Stories like this can do a lot of damage to a charity's reputation, donors may be turned off from giving and beneficiaries may decide not to use services.
Yet charities still seem to be blissfully unaware about where their money is being invested. When challenged about whether investments in certain companies are appropriate, they often plead ignorance and shift the blame onto investment managers - a highly irresponsible approach considering the PR implications.
The problems tend to arise when charities invest in group investment funds, rather than having their own individually managed portfolios of shares. For most charities this is the best bet, as individual funds are not really financially viable for all but the largest organisations. But there are ethical pooled funds available, which trustees should seriously consider when going down this route.
It is true that investing ethically is not straightforward for charities.

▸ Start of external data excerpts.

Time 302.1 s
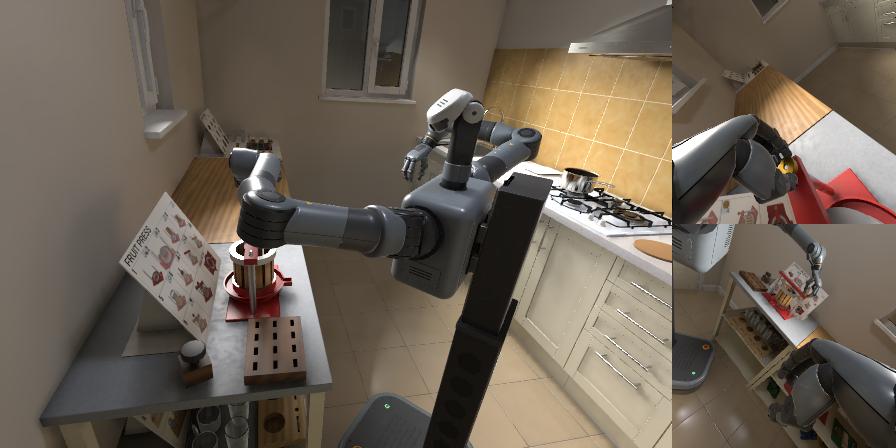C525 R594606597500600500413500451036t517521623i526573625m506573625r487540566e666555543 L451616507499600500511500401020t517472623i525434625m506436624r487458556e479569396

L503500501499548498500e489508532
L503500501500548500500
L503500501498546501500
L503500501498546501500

Trustees are obliged by the Charity Commission to make sure investments have the maximum return possible, and there is an argument that considering a company's ethics before its annual returns contradicts this. Controversial industries, such as tobacco, often produce the best returns. But if charities think beyond the returns of the past few years, many companies now considered unethical are also not going to be sustainable in the future, so may not make for the best long-term investments.
And, of course, there is the PR argument that the returns an investment might bring are irrelevant if it means losing service-users, donors and supporters.